In order to create a new Sewer Local Service Area (SLSA) there are other certain protocols that have to be followed. The geographic area must be delineated, financial plan must be created, etc. According to Ms Lord Bylaw 1488 created a new service area from McClounie to Mackie Drive. While it intends to recover 7% of the total cost by taxation it does not require residents to connect to the service. It also neglects to charge user fees from those residents ($540 per year) while it is collected from all other users from Area #1.
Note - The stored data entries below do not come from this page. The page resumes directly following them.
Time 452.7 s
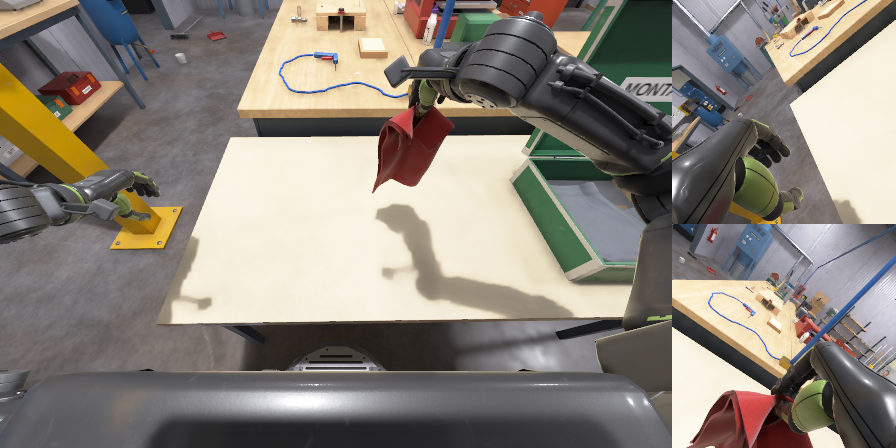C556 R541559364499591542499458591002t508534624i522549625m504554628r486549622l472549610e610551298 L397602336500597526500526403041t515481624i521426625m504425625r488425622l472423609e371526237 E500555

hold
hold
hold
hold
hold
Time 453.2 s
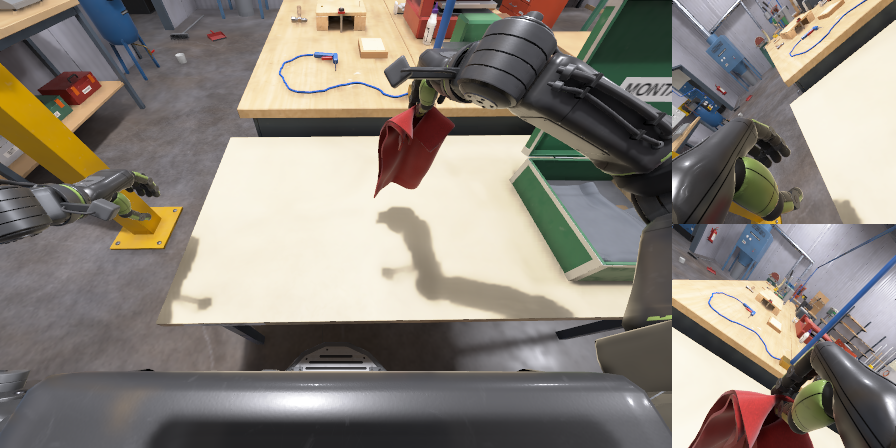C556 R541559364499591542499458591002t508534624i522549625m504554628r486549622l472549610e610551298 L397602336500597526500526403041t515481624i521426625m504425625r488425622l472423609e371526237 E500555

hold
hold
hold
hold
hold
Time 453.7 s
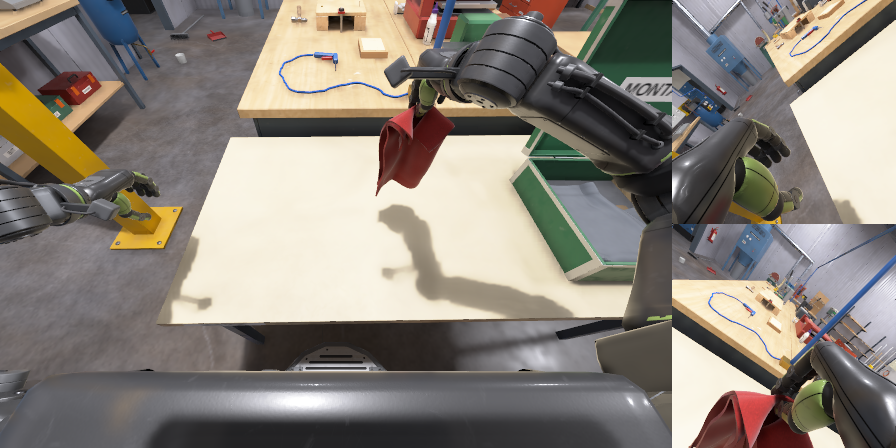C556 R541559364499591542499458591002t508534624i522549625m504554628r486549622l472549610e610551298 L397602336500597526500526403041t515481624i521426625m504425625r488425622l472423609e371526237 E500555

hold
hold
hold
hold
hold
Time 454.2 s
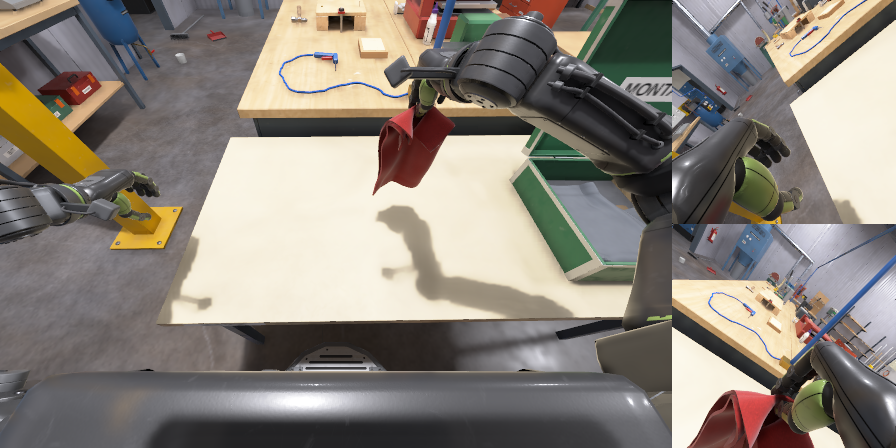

The financial implications are extremely important. Council made its decision based on the premise that the original sewer customers only paid 7% of the total capital cost of the sewer service and they insist that new customers should also pay 7% for their service. This is a misconception. First of all, the referendum in 1975 only passed because the grants were provided. A previous referendum failed to pass. Second, the initial sewer users paid not only for the construction of a trunk line but for a whole sewer system. This included:
the purchase of 8.75% of the sewer plant of Vernon,
paying for extra capacity of the collection trunk lines delivering sewage to the sewer plant,
construction of numerous lift stations,
purchase of 8.75% of the lands used for wastewater disposal,
purchase of 8.75% of disposal equipment including sludge disposal trucks, Bower guns, etc.
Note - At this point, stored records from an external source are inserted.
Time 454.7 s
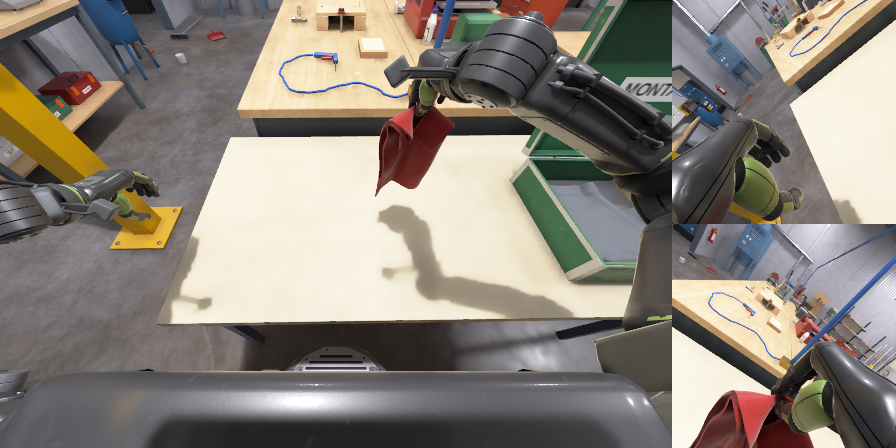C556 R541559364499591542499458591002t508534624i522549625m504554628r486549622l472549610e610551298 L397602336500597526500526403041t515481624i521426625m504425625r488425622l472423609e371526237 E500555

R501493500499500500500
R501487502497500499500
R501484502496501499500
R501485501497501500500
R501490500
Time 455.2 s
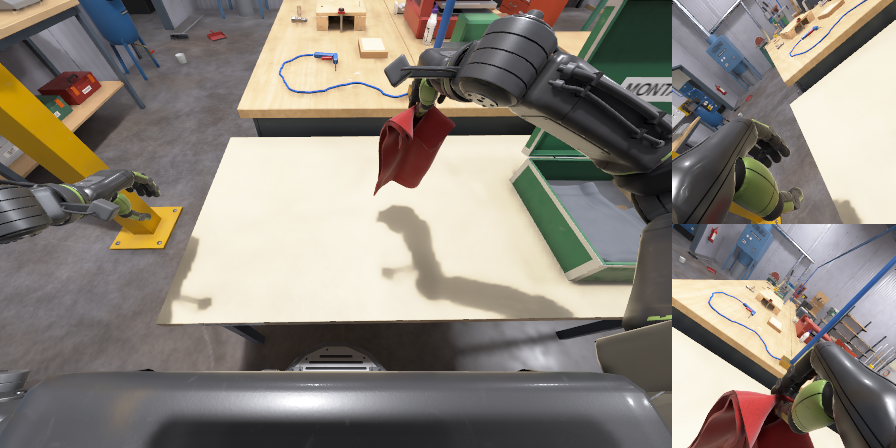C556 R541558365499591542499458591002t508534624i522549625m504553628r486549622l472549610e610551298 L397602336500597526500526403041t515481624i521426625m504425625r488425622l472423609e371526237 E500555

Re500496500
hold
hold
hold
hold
In addition, following arduous negotiations with Vernon for the renewal of the sewer agreement Vernon insisted that, in order to agree to the renewal, Coldstream was to contribute to Vernon’s policing costs. A total sum of $600,000 surcharge was paid to Vernon between 1995-1999. This surcharge was paid by sewer customers only.
Of course, sewer customers also contributed to the grant funds through their taxes, thus the 7% myth is just that, a myth. There was a lot more for them to pay than what Council wishes to recover from their present customers. Ironically, five of them will eventually reap the benefit of the low cost service whenever they are able to connect.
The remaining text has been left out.